Here’s How to Succeed with Securing Enterprise Data for Hundreds of Applications in Non-Production
Another week, another massive breach. This one has my personal data along with millions of others. We all realize the challenges with securing our data. Recent research demonstrates that it is not enough to anonymize a subset of the demographics for individuals. It’s now common knowledge that one someone’s identity can be inferred using just a few pieces of real information, such as date of birth and postal code. But to top it all off, the digital universe of data continues to grow exponentially every year.
Data in non-production environments represents a significant percentage of total enterprise data volume, and it also carries more risk than production environments because of the number of direct internal users. However, there are a number of ways enterprise teams can reduce their data risk footprint and achieve high-scale data transformation in their non-prod environments in the world of test data management (TDM).
Removing Real Data From Non-Production at Scale is Hard
A company could easily have hundreds of schemas/applications, 500,000+ objects, and millions of columns. But when they think about removing real data from non-production environments, they’ll start with a handful of applications, spending on average $1 million just to secure 15-20 applications. So the question becomes, how can you succeed with your data security objectives in non-prod environments?

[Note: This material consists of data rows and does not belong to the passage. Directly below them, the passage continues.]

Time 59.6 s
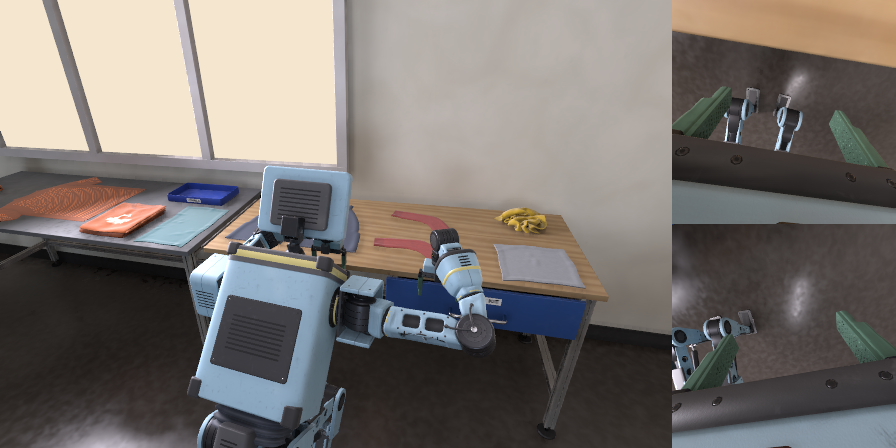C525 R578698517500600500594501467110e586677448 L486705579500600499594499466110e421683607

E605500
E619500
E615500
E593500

In the words of one customer, “All we’re doing is throwing people at this problem, and we’re not succeeding anymore than we did last year.”

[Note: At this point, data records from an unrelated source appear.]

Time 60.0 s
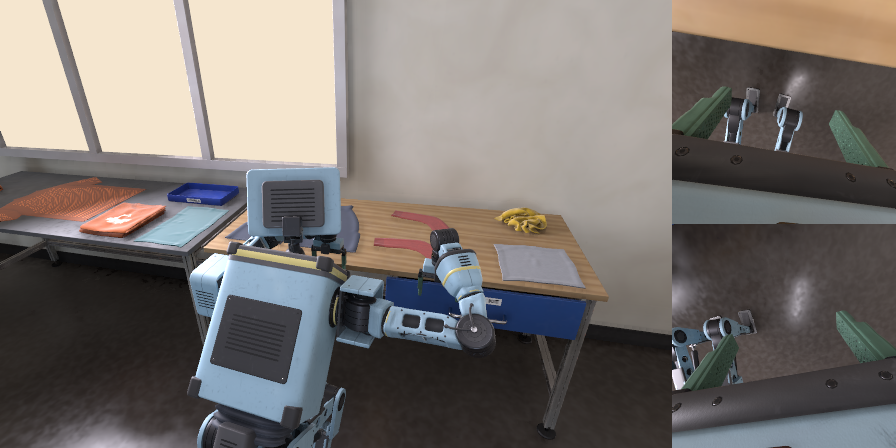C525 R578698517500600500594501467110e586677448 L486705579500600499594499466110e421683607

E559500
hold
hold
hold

Here are 4 best practices to integrate data security to test data management at scale:
1. Policy-Based Data Masking
Abstract how you transform data from how you read and write data. The policy can be based on regulations, such as the GDPR, HIPAA, LGPD, or customized for your company. The policy should indicate what is sensitive, and how the data should be protected – regardless of the data source type or data residency. In other words, if you have multiple environments across data centers in disparate locations, there must be consistency across each and every one of those data sets. How you read and write from data sources should be separate from how you change the data. The lack of a data source agnostic solution makes it incredibly difficult to secure data consistently with integrity for a heterogeneous data topology successfully.

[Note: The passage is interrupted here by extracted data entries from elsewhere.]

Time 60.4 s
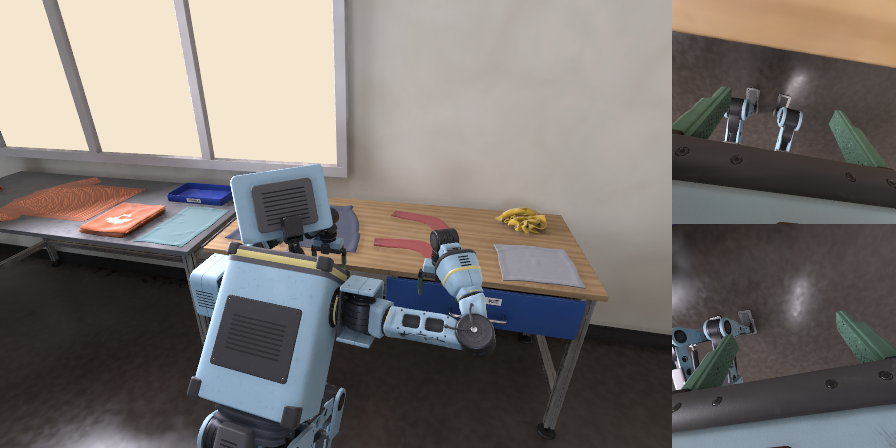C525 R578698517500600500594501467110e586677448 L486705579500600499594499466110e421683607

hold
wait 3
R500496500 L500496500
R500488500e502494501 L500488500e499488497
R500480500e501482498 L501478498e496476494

2. Transformations Hinged on Data Instances
Initially, teams write masking algorithms fixed for a data instance such as first names, addresses, and national identifiers. But the moment the data you want to use for your test environment changes, it becomes an effort in which you have to restart. Instead, write a transformation for strings/char data types, numeric data types, object data types, and date data types. Then set the transformation input to what you want your target data set to be – whether it’s double byte Japanese or single byte German first names. Your algorithm should take care of the security of the data and distribute what you want the end result to be randomly and consistently with performance.
3. Deterministic Masking
Establish the output based on the input. Integrated data sets are the gold standard in test data environments. Whatever algorithms or scripts you’re writing, ensure they end up with the same output based on the input. The same is true with data of birth; if you’re going to keep someone’s age the same, make sure the algorithm ensures the person’s age is the same because data has value. That way, you get an output that is consistent based on your input. When you’re able to do that, that means the same Jennifer in Hong Kong, New York, AWS or on-prem will always end up as Mary, consistently across all data sets, sources, and environments.
4. Virtualization > Subsetting
Subsetting allows for volume reduction. While it’s feasible to achieve subsetting in small volumes of data sets, such as a dozen or so applications, you’ll end up with having a programming effort that’ll take weeks for each target application. Then multiply that effort with hundreds of applications, and it becomes clear how hard subsetting is in real life. Instead, virtualize your data to deliver terabytes of data in minutes using tiny quantities of storage. Combining virtualization with data masking provides the best of both worlds. The data is delivered in minutes without the storage cost, already secured.
The Future of Test Data Management
There has been an explosion of new data sources in the last decade. We have seen a big shift from commercial OLTP databases to open source data sources with commercial support. Then the public cloud providers have changed how these data sources are used and managed. The latest real-time, event-based data sources, such as Kafka/Confluent, continue to push the envelope about our expectations on how we process data, what we call a database, and how much data we can process in real-time.
Non-production databases tend to be in the forefront of this movement since the new development and testing takes place there. We expect the enterprise data sources which contain the most sensitive data such as PII, PHI, and PCI to still be in an OLTP and mainframe environments on a commercial and open source licensing models – whether on-prem or on the cloud. These are still the environments which source the data for large BI/OLAP environments. However, the expansion of real-time data, and the focus on APIs has really taken root. Having said that, we expect the TDM market to shift from the database to network and manage security of that data on API end-points as well as Kafka topics.